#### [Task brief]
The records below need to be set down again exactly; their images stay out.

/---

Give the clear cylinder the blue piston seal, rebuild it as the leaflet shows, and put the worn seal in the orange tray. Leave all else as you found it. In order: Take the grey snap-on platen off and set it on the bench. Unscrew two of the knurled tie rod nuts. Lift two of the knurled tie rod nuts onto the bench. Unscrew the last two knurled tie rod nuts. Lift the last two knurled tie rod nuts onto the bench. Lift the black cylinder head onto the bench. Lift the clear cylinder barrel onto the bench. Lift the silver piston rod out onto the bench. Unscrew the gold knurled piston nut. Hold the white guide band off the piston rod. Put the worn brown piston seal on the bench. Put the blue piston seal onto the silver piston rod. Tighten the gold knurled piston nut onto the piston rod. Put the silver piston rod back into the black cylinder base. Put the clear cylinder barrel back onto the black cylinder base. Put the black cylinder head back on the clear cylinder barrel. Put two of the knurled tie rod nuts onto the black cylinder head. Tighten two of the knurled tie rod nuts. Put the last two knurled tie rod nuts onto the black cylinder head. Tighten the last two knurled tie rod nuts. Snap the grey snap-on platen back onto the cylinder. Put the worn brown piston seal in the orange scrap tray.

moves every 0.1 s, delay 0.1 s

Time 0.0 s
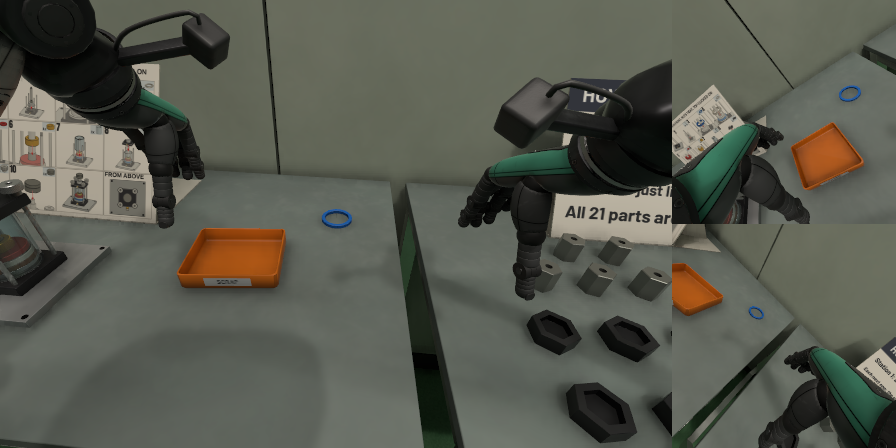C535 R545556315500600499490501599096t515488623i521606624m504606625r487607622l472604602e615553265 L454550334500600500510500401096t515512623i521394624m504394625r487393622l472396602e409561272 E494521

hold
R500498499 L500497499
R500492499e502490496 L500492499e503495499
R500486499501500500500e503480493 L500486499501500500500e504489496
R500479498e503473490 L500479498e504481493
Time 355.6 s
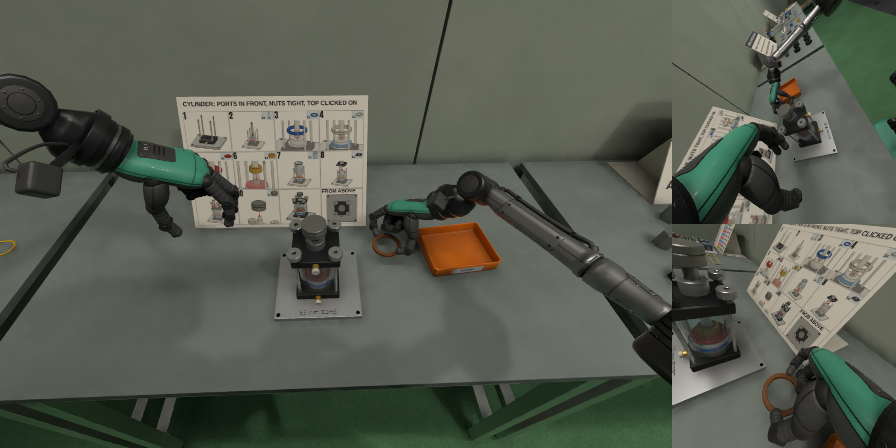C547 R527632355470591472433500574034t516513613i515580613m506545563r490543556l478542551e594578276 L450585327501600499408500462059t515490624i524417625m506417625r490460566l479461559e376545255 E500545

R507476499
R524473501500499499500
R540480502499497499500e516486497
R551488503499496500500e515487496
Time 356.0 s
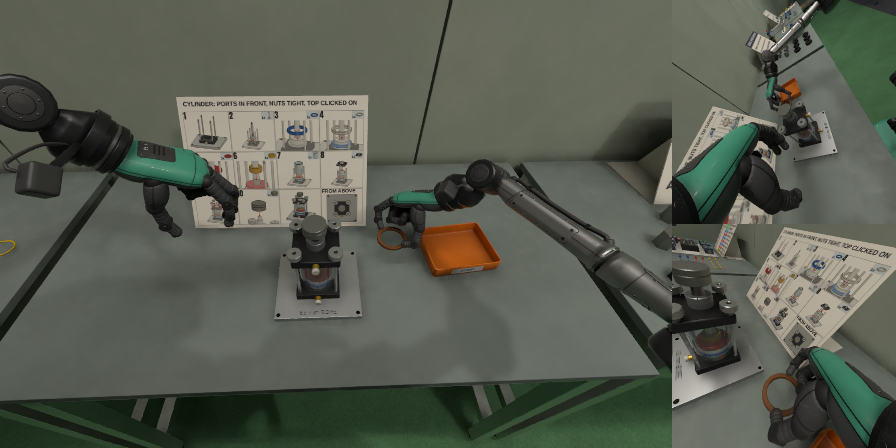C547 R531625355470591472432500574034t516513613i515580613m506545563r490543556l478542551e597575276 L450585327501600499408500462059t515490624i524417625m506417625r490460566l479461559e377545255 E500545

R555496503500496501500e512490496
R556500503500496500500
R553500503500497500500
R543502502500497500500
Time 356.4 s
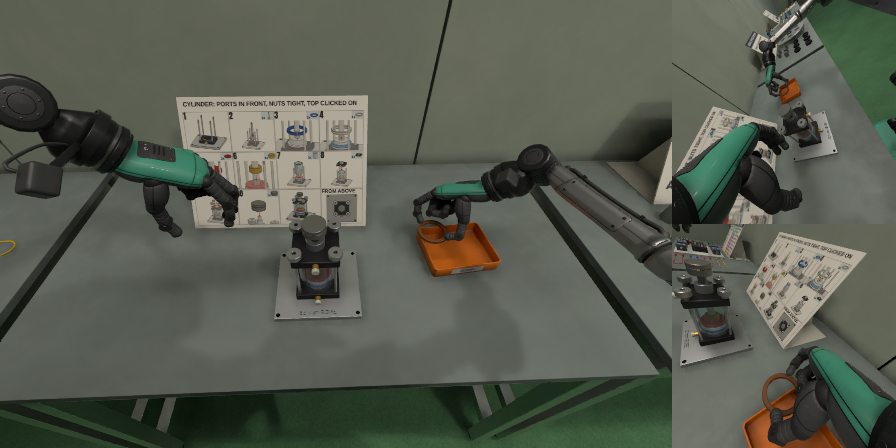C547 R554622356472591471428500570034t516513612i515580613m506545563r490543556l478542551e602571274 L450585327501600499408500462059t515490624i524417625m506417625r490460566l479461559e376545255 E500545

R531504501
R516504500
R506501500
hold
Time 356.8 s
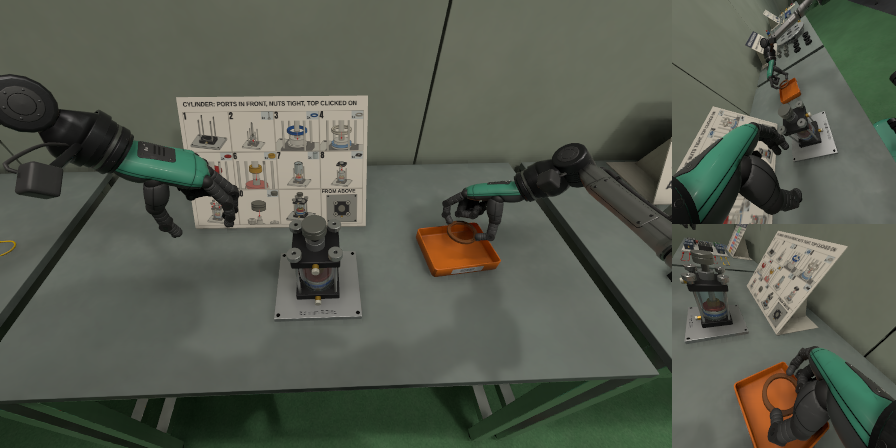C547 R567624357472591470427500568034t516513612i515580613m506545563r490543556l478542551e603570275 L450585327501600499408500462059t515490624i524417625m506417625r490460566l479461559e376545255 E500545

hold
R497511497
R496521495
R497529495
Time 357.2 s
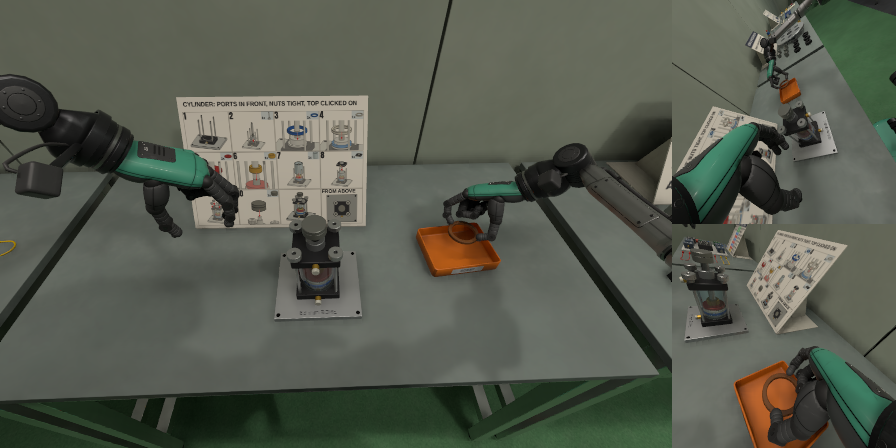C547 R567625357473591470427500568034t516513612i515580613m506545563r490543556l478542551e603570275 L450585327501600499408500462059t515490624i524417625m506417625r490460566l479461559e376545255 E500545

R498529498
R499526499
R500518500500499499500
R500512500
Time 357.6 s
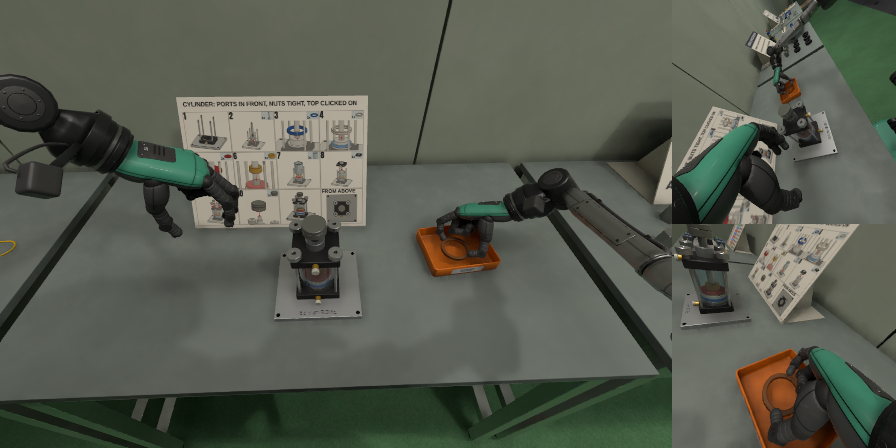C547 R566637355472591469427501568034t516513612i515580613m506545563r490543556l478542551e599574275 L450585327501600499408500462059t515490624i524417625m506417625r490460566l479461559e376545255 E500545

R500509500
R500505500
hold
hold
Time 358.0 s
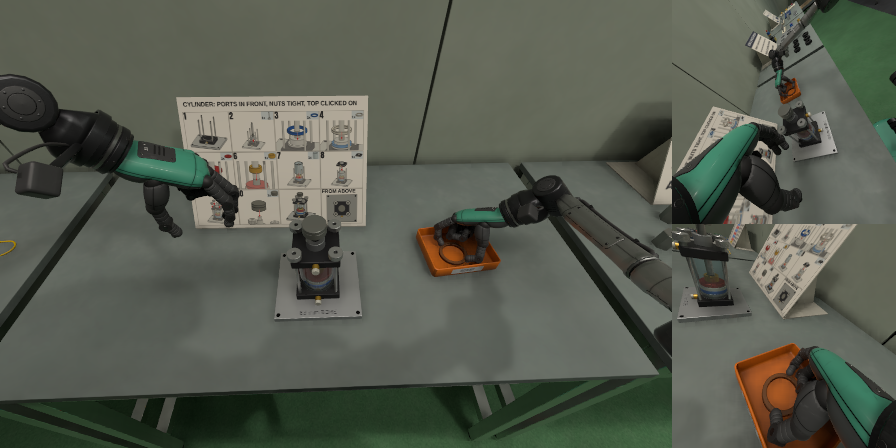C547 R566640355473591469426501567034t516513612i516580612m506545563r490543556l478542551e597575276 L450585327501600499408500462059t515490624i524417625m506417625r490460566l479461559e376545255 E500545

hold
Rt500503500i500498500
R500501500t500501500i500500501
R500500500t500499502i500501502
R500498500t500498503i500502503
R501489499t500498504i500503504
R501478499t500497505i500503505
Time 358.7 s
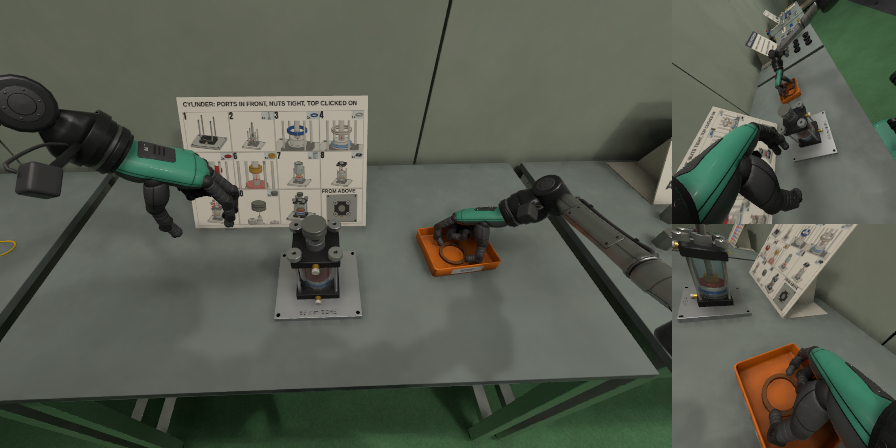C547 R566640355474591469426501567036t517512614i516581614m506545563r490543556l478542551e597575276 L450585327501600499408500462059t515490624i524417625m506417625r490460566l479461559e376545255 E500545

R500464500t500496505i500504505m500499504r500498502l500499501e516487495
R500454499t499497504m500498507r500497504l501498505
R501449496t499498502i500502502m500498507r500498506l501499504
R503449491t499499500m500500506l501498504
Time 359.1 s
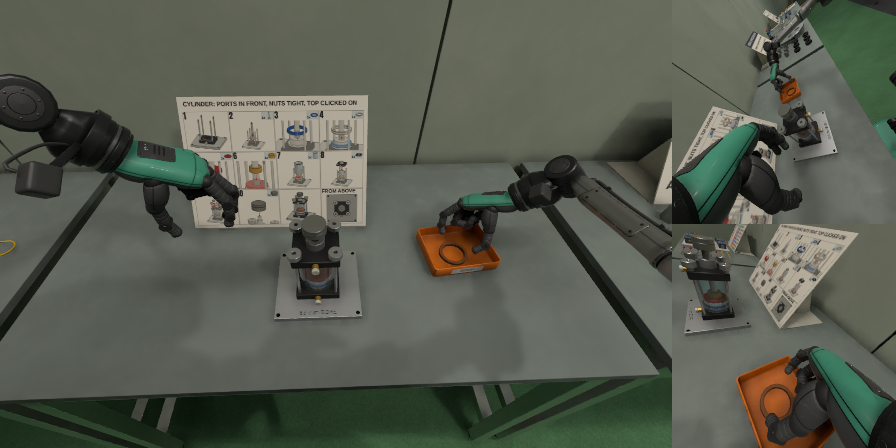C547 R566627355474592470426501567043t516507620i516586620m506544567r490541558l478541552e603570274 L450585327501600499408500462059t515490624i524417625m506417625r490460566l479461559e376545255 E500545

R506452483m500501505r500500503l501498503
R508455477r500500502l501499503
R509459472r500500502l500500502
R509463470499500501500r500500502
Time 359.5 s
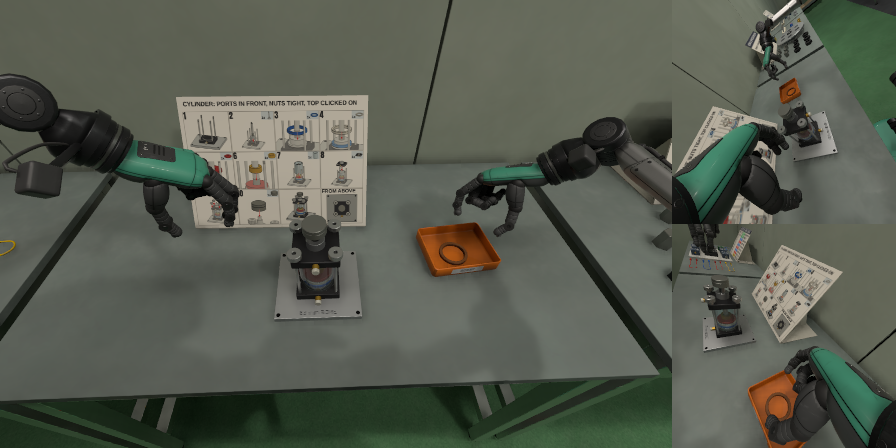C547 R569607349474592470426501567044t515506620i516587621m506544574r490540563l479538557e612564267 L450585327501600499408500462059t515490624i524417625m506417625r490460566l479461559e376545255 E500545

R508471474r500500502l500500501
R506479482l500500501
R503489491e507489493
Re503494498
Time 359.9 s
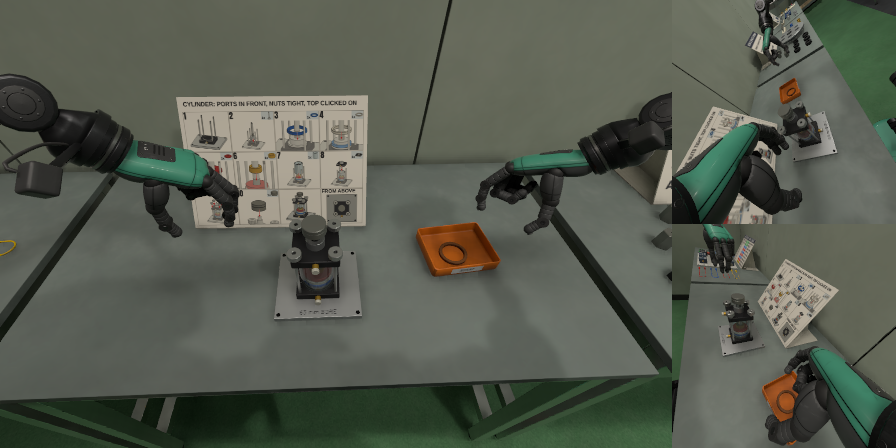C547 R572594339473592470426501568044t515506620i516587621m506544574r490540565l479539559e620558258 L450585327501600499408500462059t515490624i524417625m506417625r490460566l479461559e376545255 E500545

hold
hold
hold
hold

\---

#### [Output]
Give the clear cylinder the blue piston seal, rebuild it as the leaflet shows, and put the worn seal in the orange tray. Leave all else as you found it. In order: Take the grey snap-on platen off and set it on the bench. Unscrew two of the knurled tie rod nuts. Lift two of the knurled tie rod nuts onto the bench. Unscrew the last two knurled tie rod nuts. Lift the last two knurled tie rod nuts onto the bench. Lift the black cylinder head onto the bench. Lift the clear cylinder barrel onto the bench. Lift the silver piston rod out onto the bench. Unscrew the gold knurled piston nut. Hold the white guide band off the piston rod. Put the worn brown piston seal on the bench. Put the blue piston seal onto the silver piston rod. Tighten the gold knurled piston nut onto the piston rod. Put the silver piston rod back into the black cylinder base. Put the clear cylinder barrel back onto the black cylinder base. Put the black cylinder head back on the clear cylinder barrel. Put two of the knurled tie rod nuts onto the black cylinder head. Tighten two of the knurled tie rod nuts. Put the last two knurled tie rod nuts onto the black cylinder head. Tighten the last two knurled tie rod nuts. Snap the grey snap-on platen back onto the cylinder. Put the worn brown piston seal in the orange scrap tray.

moves every 0.1 s, delay 0.1 s

Time 0.0 s
C535 R545556315500600499490501599096t515488623i521606624m504606625r487607622l472604602e615553265 L454550334500600500510500401096t515512623i521394624m504394625r487393622l472396602e409561272 E494521

hold
R500498499 L500497499
R500492499e502490496 L500492499e503495499
R500486499501500500500e503480493 L500486499501500500500e504489496
R500479498e503473490 L500479498e504481493
Time 355.6 s
C547 R527632355470591472433500574034t516513613i515580613m506545563r490543556l478542551e594578276 L450585327501600499408500462059t515490624i524417625m506417625r490460566l479461559e376545255 E500545

R507476499
R524473501500499499500
R540480502499497499500e516486497
R551488503499496500500e515487496
Time 356.0 s
C547 R531625355470591472432500574034t516513613i515580613m506545563r490543556l478542551e597575276 L450585327501600499408500462059t515490624i524417625m506417625r490460566l479461559e377545255 E500545

R555496503500496501500e512490496
R556500503500496500500
R553500503500497500500
R543502502500497500500
Time 356.4 s
C547 R554622356472591471428500570034t516513612i515580613m506545563r490543556l478542551e602571274 L450585327501600499408500462059t515490624i524417625m506417625r490460566l479461559e376545255 E500545

R531504501
R516504500
R506501500
hold
Time 356.8 s
C547 R567624357472591470427500568034t516513612i515580613m506545563r490543556l478542551e603570275 L450585327501600499408500462059t515490624i524417625m506417625r490460566l479461559e376545255 E500545

hold
R497511497
R496521495
R497529495
Time 357.2 s
C547 R567625357473591470427500568034t516513612i515580613m506545563r490543556l478542551e603570275 L450585327501600499408500462059t515490624i524417625m506417625r490460566l479461559e376545255 E500545

R498529498
R499526499
R500518500500499499500
R500512500
Time 357.6 s
C547 R566637355472591469427501568034t516513612i515580613m506545563r490543556l478542551e599574275 L450585327501600499408500462059t515490624i524417625m506417625r490460566l479461559e376545255 E500545

R500509500
R500505500
hold
hold
Time 358.0 s
C547 R566640355473591469426501567034t516513612i516580612m506545563r490543556l478542551e597575276 L450585327501600499408500462059t515490624i524417625m506417625r490460566l479461559e376545255 E500545

hold
Rt500503500i500498500
R500501500t500501500i500500501
R500500500t500499502i500501502
R500498500t500498503i500502503
R501489499t500498504i500503504
R501478499t500497505i500503505
Time 358.7 s
C547 R566640355474591469426501567036t517512614i516581614m506545563r490543556l478542551e597575276 L450585327501600499408500462059t515490624i524417625m506417625r490460566l479461559e376545255 E500545

R500464500t500496505i500504505m500499504r500498502l500499501e516487495
R500454499t499497504m500498507r500497504l501498505
R501449496t499498502i500502502m500498507r500498506l501499504
R503449491t499499500m500500506l501498504
Time 359.1 s
C547 R566627355474592470426501567043t516507620i516586620m506544567r490541558l478541552e603570274 L450585327501600499408500462059t515490624i524417625m506417625r490460566l479461559e376545255 E500545

R506452483m500501505r500500503l501498503
R508455477r500500502l501499503
R509459472r500500502l500500502
R509463470499500501500r500500502
Time 359.5 s
C547 R569607349474592470426501567044t515506620i516587621m506544574r490540563l479538557e612564267 L450585327501600499408500462059t515490624i524417625m506417625r490460566l479461559e376545255 E500545

R508471474r500500502l500500501
R506479482l500500501
R503489491e507489493
Re503494498
Time 359.9 s
C547 R572594339473592470426501568044t515506620i516587621m506544574r490540565l479539559e620558258 L450585327501600499408500462059t515490624i524417625m506417625r490460566l479461559e376545255 E500545

hold
hold
hold
hold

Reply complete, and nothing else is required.